Window seat and the bathroom are the only two areas she needs to buy windows for. We are using recycled aluminum window panels she inherited from a friend throughout the rest of the space.
She would rather build the window seat exactly the way I’ve drawn it originally. She calls it “Alla’s Jewel Box.” However, the elevations she is working off of show the intent, not a particular pre-selected window model. They serve as a diagram providing guidelines on how the existing panels and new window components work together and align.
At this point in the project, it’s not feasible to go with custom windows. We can preserve the logic of the original design while working with what’s available.

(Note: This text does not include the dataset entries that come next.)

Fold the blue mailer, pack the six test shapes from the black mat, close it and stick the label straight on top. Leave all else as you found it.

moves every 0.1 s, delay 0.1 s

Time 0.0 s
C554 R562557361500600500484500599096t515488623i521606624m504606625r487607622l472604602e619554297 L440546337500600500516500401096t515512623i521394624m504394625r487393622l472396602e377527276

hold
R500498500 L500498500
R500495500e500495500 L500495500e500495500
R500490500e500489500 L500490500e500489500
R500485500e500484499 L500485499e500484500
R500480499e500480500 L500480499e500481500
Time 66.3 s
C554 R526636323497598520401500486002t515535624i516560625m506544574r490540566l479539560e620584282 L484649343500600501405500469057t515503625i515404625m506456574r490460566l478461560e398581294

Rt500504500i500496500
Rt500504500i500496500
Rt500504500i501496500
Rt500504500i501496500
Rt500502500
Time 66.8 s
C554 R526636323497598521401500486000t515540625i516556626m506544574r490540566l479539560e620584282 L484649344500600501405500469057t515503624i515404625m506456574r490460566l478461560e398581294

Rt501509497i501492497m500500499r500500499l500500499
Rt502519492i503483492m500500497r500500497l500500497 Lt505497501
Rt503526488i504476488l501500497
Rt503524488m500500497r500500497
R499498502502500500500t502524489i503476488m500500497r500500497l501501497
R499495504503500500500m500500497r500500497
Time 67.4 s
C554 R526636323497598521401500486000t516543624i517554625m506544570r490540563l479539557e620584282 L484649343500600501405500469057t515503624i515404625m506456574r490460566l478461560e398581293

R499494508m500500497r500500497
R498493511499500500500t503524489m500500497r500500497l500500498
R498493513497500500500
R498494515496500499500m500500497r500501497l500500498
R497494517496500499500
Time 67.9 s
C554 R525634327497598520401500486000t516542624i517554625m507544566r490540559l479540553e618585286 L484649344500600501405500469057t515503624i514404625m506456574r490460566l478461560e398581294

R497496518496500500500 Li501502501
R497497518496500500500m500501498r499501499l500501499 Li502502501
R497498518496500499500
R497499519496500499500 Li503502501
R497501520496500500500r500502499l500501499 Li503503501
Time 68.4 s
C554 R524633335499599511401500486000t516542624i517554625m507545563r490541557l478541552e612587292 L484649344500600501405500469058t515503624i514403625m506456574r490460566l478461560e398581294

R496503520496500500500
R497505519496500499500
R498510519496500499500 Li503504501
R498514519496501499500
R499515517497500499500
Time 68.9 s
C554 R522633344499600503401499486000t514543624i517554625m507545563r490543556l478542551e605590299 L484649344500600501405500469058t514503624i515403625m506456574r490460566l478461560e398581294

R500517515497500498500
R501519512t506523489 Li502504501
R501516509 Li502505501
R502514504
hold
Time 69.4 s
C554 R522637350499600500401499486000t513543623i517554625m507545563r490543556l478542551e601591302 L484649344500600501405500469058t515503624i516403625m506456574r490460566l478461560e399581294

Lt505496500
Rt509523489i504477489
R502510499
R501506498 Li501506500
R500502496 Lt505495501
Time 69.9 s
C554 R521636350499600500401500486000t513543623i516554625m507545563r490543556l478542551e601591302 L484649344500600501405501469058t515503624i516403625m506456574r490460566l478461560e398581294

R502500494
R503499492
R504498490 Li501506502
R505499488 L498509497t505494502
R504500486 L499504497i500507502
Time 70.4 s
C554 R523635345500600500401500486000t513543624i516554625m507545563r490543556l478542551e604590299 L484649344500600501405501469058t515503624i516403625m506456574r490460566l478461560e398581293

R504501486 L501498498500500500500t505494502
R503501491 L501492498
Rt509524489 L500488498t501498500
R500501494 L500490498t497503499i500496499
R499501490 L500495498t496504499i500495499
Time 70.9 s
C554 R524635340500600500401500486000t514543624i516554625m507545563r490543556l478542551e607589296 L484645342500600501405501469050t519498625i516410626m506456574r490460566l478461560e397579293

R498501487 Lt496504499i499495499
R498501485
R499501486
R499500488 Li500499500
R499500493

I’ll handle all of the details based on the exact dimensions of the windows that can be bought off the shelf without paying extra for anything custom. The client is going with vintage steel casement windows from Freeway Building Materials.
I don’t have exact heights yet, but am using standard 6′ & 7′ wide windows to revise the floor plan. No need for a complicated post in the corner any longer. My thinking is that we can use straightforward stud construction to achieve desired geometry. Simplifying is a good thing!
This alteration is a step in the right direction. Our built-in window seat will not be compromised.
As soon as my client gives me exact dimensions, I will revise the elevations accordingly. Also. Now is a good time to consider all the uses for the window seat. Inviting and functional, it should feel separate, yet integrated into the space:
- Lounge area where kids could gather for a story.
- Wall-hugging banquette with roomy built-in drawers (easy reach) that will stow away toys, board games, and books.
- Sunny enclave with a view of the garden accessorized with pretty, plush (easy to clean) fabric cushions.
Once we settle on the windows, we’ll have an opportunity to design the built-in window seat as well as double-duty free-standing furniture. I like the idea of a rolling ottoman that transitions between additional seating and a landing spot for a serving tray. And since it’s on wheels, the ottoman can always be where it’s needed.